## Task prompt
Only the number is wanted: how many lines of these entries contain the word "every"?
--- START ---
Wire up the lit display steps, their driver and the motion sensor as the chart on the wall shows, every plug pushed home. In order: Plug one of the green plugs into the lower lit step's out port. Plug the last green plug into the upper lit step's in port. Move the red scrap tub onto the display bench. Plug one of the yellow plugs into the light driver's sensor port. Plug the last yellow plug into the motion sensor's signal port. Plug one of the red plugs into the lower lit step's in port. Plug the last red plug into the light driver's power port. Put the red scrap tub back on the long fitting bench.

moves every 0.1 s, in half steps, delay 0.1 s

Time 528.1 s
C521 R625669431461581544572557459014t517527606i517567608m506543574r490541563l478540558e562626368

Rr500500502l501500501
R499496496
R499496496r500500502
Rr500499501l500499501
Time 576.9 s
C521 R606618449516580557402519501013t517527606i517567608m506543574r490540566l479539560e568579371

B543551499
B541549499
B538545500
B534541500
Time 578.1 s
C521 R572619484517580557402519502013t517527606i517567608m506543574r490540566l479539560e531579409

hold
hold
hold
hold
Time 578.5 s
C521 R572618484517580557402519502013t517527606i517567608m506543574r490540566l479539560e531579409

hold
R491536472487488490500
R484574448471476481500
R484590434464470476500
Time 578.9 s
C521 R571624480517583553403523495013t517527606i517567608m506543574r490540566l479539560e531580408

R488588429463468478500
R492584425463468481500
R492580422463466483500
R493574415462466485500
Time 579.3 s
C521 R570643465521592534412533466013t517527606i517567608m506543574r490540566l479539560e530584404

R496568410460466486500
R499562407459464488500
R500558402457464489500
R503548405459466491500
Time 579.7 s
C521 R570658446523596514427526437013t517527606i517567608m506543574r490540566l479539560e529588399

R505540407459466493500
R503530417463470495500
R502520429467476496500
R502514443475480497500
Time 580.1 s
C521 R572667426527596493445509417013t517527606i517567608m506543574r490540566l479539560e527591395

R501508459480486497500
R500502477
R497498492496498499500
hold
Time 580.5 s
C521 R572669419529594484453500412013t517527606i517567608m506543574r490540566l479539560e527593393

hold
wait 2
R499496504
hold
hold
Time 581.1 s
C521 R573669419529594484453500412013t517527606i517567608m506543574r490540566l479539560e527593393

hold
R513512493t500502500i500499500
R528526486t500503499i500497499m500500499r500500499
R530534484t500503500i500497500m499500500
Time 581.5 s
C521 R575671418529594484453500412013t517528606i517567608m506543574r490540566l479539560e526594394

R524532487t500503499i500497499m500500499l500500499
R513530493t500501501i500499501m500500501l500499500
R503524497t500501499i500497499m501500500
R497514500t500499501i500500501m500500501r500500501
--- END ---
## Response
2